What I’ve Been Watching: We Are Still Here
One of the best things about iTunes and modern horror is how many indie horror movies show up there right away, before Netflix or Blu-ray or the theater. I love having the chance to watch buzzed-about small movies quickly.
We Are Still Here is one I caught that way. For $7, some friends and I got to watch it long before we ever would have using another method—and it was definitely worth it.

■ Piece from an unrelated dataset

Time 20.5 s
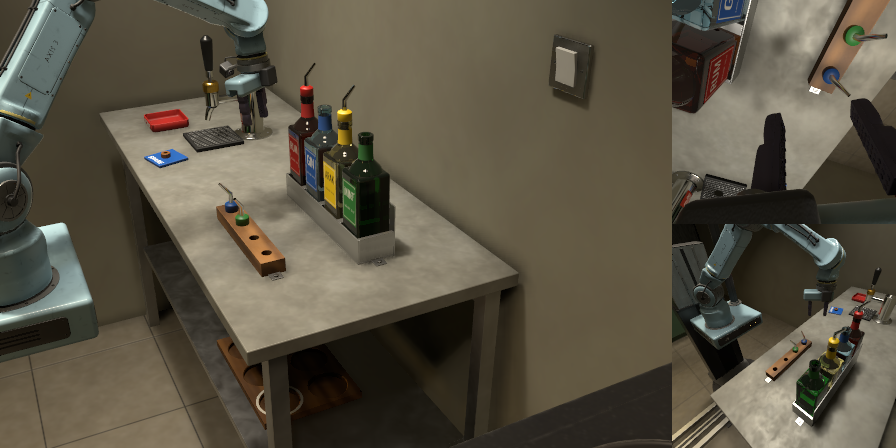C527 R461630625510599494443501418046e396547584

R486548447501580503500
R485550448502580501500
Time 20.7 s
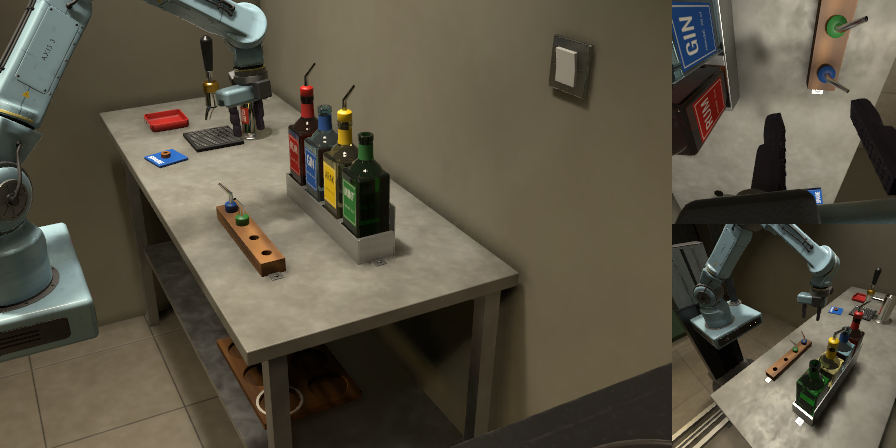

It’s a haunted house movie, in some ways. It’s a city folk vs. country folk movie, in some ways. It’s about grief and history and religion and much more. In it, a middle-aged couple whose only son, an adult, recently died move to the country to try to start life over again. They get a great price on a great house—replete with deeply creepy basement, of course. They find out why they got such a good deal when their neighbors stop by to relate the place’s dark history.
This scene is perhaps the highlight of the movie, with Monte Markham’s performance as the neighbor husband feeling so weird and laconic, so acutely regional and lived in, so funky and fun. The casting director must have danced a jig when he signed up. A great actor in this role.
I don’t know if We Are Still Here was particularly scary, nor am I sure it’s a classic, or even a great, movie. But that’s OK. It’s fun, it’s spooky, it’s got great performances, and is a very assured film for director Ted Geoghegan’s first feaure. I’d check it out if I were you.